Minggu, 20 Desember 2015

Penantian Panjang



Bang, aku ingin menjadi istrimu," pintaku pelan.

Tapi lelaki, tempat cintaku berlabuh setahun ini, bagai tak mendengar. Ia terjerat hari-hari yang sibuk. Pergi pagi, dan pulang ketika senja usai. Tak jarang dini hari baru pintu rumahnya terdengar berderit.

Aku tahu, karena hampir tiap malam aku menunggunya. Kesetiaan, yang membuahkan kantung yang menggelap di bawah mataku.

"Kenapa matamu, Nia? Makin hari makin tak bersinar saja. Jangan terlampau sering begadang."

Mama, seperti juga yang lain, tak pernah mengerti alasanku berjaga tiap malam.
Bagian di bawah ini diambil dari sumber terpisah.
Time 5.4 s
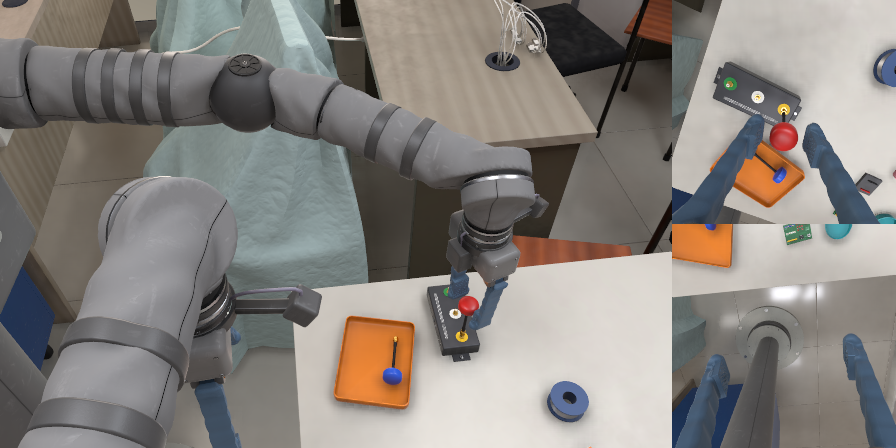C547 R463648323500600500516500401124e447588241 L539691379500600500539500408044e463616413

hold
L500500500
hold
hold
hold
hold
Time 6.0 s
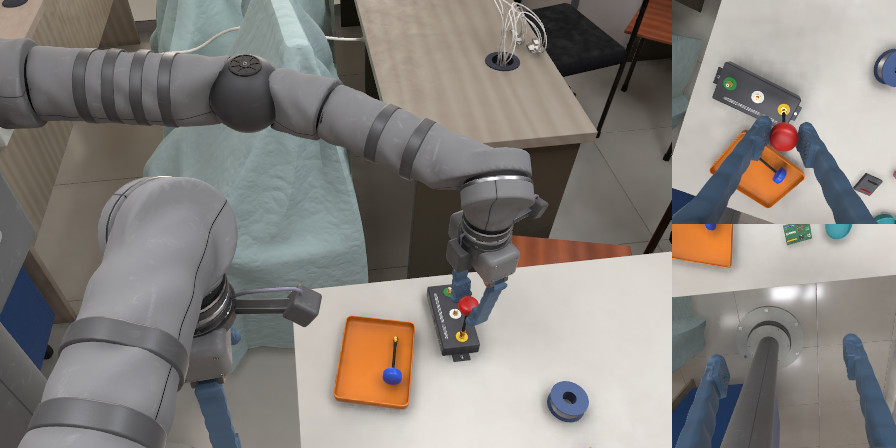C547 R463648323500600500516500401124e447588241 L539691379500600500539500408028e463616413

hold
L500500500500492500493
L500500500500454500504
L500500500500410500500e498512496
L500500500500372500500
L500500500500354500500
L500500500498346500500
Tak ada yang memahami apa yang kutunggu. Kecuali Bandi, tempat cintaku bersandar. Ia tak pernah sekalipun menyinggung soal mataku yang kian cekung. Mungkin karena lelaki seperti dia mengerti jerih payah orang yang mencintai. Kesetiaan yang mengalahkan penglihatan fisik.
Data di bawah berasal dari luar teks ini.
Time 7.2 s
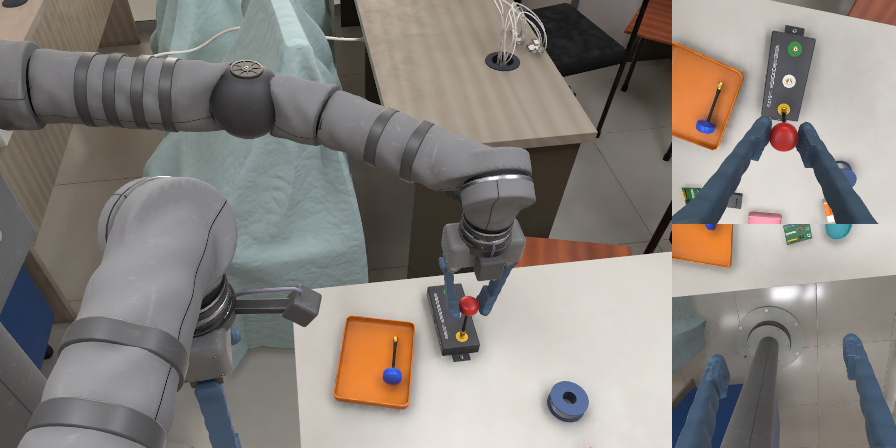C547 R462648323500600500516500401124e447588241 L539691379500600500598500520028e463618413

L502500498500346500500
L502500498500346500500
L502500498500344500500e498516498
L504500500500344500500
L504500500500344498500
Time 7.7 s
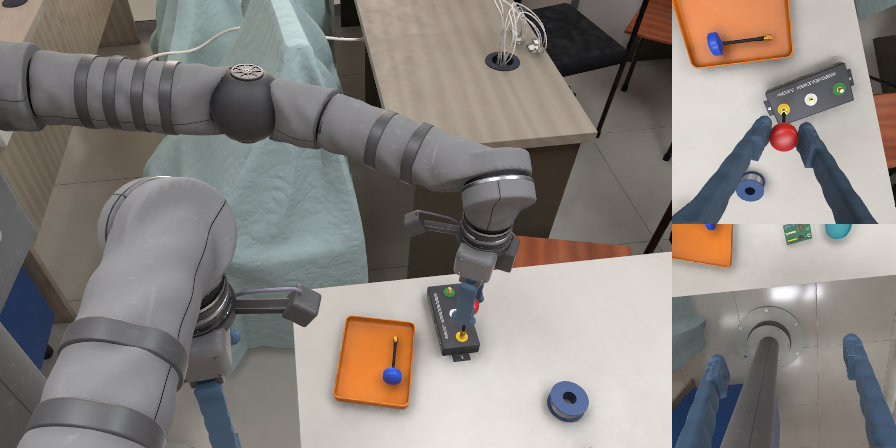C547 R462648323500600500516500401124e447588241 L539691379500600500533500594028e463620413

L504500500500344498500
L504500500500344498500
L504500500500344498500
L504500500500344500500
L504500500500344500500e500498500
Tidak seperti pasangan-pasangan lain, dalam angan kebanyakan orang, kami memang berbeda. Kesibukan Bandi menafkahi keluarganya, membuat lelaki itu harus bekerja ekstra keras. Meskipun begitu, pertemuan kami rutin. Walaupun hanya sebentar sekali.

Di luar waktu kerjanya sebagai wartawan, lelaki itu menyempatkan diri menulis cerpen, puisi, resensi, opini, apa saja, untuk banyak media. Komputer, ia belum punya. Itulah mengapa Bandi rajin berlama-lama di kantor.

Dan sebagai pasangan yang setia, aku harus mengerti.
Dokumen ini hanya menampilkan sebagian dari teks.